A message from Verizon popped into my inbox today informing me of an update regarding my privacy. And if you use the national cell carrier, you might want to pay attention to what it said.

How nice, I thought at first, I'm being told that I'm being tracked. Second thought: not again. It has become common place for what seems like almost every website and mobile device to start tracking its users in the name of -- as Verizon says -- "market reports" and "more relevant" mobile ads.

See, Verizon informed me that it will now start selling the data of the websites I visit, the apps and device features I use, my device location, demographic information gleaned from other companies, as well as the amount of time I use certain products.

The notice says, in red, that it will not share any information that identifies me personally. It even provides examples of how it will use my information to help make me comfortable with this tracking.

But as The Blaze covered earlier today, with all this information about you, even without explicitly stating who you are, a Stanford report says it's really not that hard to get to the personal information.

A report might state that 10,000 mobile users visited a sports website in a month and 60% were men. Data may be combined with other wireless carriers to show how many mobile phone users are on a highway during rush hour. A restaurant may only want to advertise to people who are within 10 miles of their location.

Kevin Fogarty from IT World and I share many of the same sentiments:

"Verizon Wireless may also share location information with other companies in a way that does not personally identify you so that they can produce limited business and marketing reports."

So they make the data itself available to anyone who wants it, even though it will have enough details about you that, if it became necessary, Verizon could use it as directions to do surgery on you remotely without bothering to turn on your webcam.
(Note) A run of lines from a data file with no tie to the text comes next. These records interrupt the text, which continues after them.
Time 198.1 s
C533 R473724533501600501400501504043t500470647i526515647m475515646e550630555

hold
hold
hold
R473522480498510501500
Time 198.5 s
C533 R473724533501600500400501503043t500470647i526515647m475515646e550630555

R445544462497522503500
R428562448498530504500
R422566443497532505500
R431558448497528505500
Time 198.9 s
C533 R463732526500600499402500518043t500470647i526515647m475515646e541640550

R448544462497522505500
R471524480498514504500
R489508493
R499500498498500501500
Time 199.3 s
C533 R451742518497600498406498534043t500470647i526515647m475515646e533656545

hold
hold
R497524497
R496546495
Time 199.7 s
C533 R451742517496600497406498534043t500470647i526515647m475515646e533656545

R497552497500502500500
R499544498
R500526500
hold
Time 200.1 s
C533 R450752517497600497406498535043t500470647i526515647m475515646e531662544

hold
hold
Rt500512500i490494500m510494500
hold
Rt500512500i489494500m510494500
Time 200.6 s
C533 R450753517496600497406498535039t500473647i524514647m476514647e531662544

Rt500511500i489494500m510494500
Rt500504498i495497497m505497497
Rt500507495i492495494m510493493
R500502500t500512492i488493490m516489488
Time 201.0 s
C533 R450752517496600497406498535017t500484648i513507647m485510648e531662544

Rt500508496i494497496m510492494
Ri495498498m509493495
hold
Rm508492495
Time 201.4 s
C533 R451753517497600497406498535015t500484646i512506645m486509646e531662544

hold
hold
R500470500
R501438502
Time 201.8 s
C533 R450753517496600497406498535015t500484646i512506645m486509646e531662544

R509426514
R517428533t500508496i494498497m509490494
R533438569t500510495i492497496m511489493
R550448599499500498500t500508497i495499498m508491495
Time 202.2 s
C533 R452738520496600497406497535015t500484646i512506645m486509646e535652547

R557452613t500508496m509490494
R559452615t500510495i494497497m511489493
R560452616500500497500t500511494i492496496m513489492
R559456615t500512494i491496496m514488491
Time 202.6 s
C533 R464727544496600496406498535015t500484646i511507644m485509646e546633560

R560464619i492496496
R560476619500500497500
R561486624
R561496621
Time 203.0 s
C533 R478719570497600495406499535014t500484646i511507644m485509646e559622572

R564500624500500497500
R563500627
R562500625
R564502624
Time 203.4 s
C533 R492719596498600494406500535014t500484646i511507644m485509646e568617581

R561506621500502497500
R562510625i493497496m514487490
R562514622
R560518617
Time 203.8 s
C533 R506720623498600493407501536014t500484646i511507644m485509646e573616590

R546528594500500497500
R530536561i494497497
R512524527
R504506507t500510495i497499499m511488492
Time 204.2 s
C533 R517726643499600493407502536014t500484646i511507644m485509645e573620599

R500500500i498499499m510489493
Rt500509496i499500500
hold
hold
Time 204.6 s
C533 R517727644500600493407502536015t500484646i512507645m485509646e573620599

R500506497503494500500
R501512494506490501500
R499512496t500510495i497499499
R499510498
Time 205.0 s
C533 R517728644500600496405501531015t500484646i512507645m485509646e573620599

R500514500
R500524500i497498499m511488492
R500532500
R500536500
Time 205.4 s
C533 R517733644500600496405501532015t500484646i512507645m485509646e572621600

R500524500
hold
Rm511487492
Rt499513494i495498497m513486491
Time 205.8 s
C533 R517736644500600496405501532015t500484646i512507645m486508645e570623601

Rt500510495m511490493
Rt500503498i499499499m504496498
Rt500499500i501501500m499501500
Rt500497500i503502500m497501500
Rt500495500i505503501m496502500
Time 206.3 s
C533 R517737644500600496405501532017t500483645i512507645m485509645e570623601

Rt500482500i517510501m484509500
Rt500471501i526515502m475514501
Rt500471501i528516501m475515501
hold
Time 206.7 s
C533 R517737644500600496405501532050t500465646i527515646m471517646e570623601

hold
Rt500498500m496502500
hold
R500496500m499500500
Nice. Especially at the bottom where it says "we will not sell your personal information to third parties," even though the sentence about giving the data to other companies says pretty clearly that it will.

Neatly contradictory.

Earlier this week, Verizon released an announcement that makes it appear location tracking won't be just for mobile devices, according to The Consumerist. Verizon states that it will share your geographic location, not your exact address, with advertisers who may be seeking to target their efforts.

Customers are given the option to opt out of any the "services" it is implementing.